Mechanisms of osteolysis associated with MMP2 mutation

• Project/Area Number: 19791035
• Research Category: Grant-in-Aid for Young Scientists (B)
• Allocation Type: Single-year Grants
• Research Field: Orthopaedic surgery
• Research Institution: Kyushu University
• Principal Investigator: FUKUSHI Jun-ichi Kyushu University, 大学病院, 助教 (40444806)
• Project Period (FY): 2007 – 2009
• Project Status: Completed (Fiscal Year 2009)

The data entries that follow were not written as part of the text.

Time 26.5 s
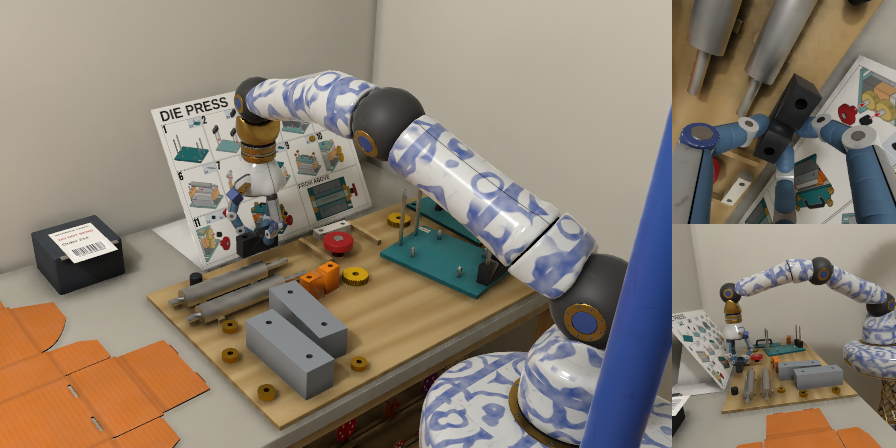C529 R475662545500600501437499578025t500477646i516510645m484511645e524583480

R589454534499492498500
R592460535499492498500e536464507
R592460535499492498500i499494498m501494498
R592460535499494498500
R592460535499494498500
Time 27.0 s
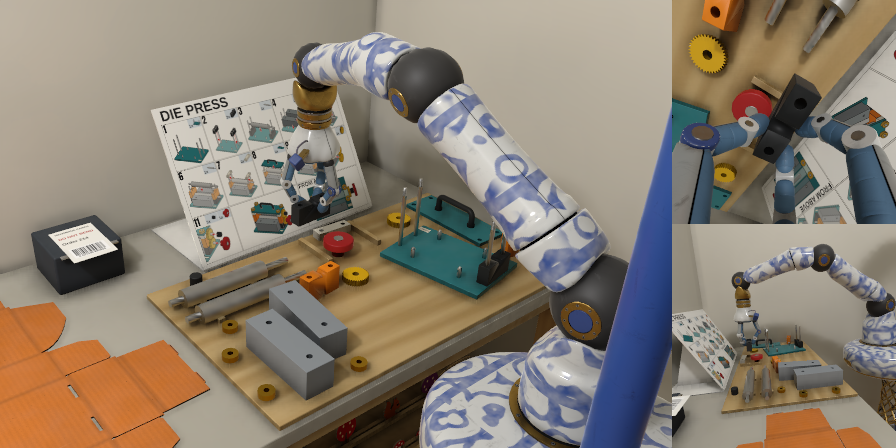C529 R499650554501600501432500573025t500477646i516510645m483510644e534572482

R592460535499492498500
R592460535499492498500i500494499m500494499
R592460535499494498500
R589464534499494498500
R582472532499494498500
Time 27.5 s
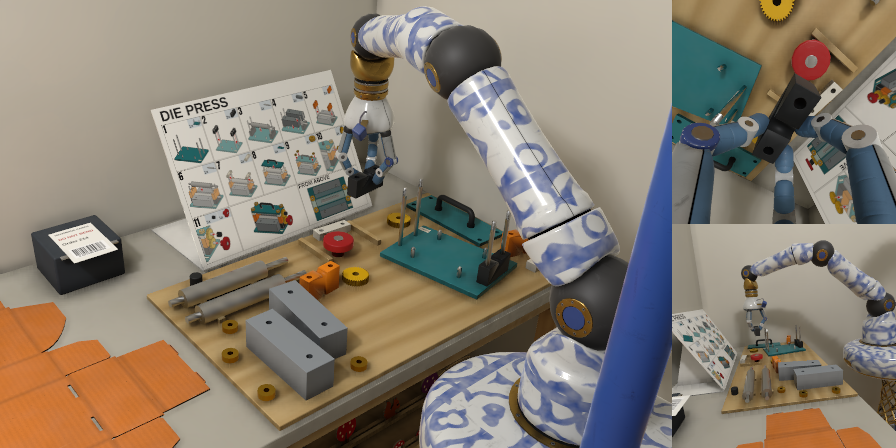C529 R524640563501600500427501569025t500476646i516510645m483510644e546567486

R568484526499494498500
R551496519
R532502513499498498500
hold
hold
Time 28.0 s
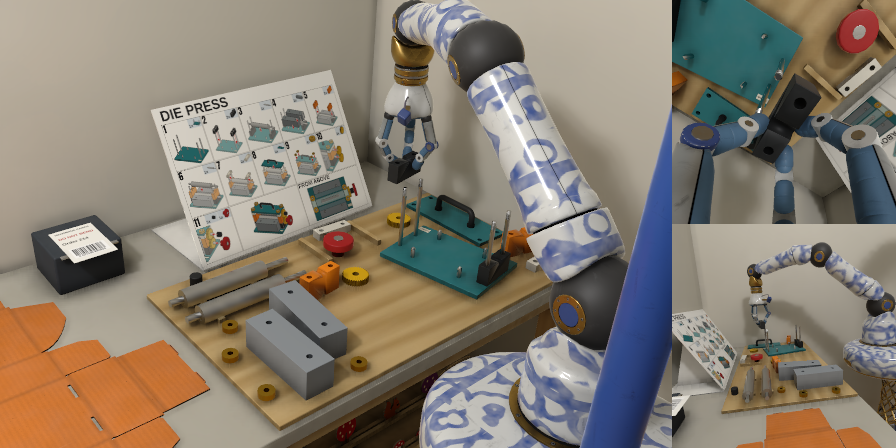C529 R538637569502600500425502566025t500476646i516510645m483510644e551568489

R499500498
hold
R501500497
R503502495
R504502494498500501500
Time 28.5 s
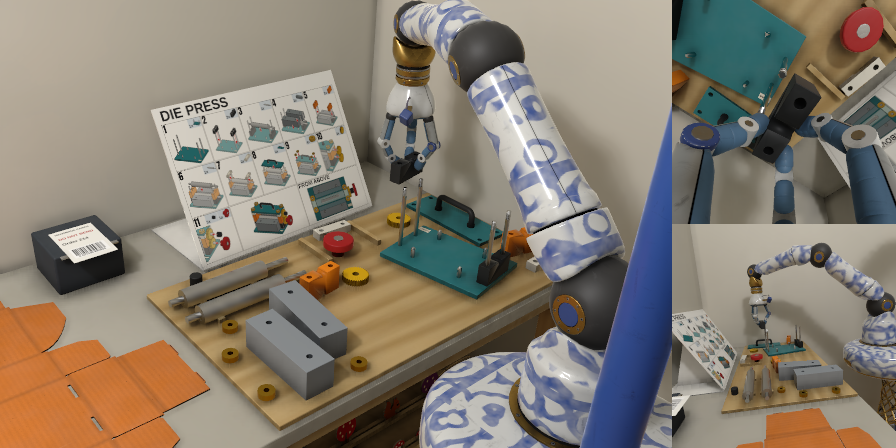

• Budget Amount: ¥3,890,000 (Direct Cost: ¥3,200,000、Indirect Cost: ¥690,000); Fiscal Year 2009: ¥1,170,000 (Direct Cost: ¥900,000、Indirect Cost: ¥270,000); Fiscal Year 2008: ¥1,820,000 (Direct Cost: ¥1,400,000、Indirect Cost: ¥420,000); Fiscal Year 2007: ¥900,000 (Direct Cost: ¥900,000)

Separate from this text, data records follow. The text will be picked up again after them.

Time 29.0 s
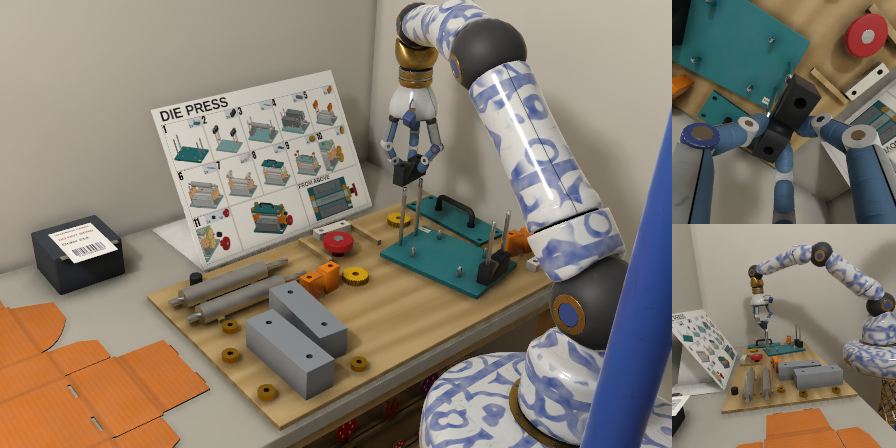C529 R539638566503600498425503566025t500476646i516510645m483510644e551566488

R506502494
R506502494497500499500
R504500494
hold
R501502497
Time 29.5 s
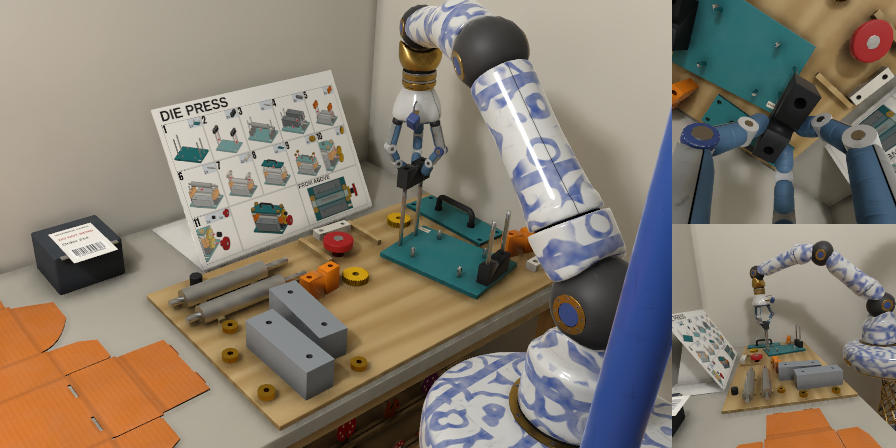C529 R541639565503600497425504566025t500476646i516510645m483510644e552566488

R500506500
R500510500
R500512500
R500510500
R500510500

• Keywords: 関節病学 / MMP2 / 骨破壊 / 骨溶解症 / 骨破壞

Research Abstract

Loss-of-function mutation in Matrix Metalloproteinase2 (MMP2) gene results in a rare disorder multicentric osteolysis (Winchester's syndrome). Because the phenotype of Winchester's syndrome is similar to that of MT1-MMP null mice, we sought to examine the molecular interaction between mutated MMP2 and MT1-MMP. For in vivo study, we planned to make a transgenic mouse model by overexpressing mutated MMP2.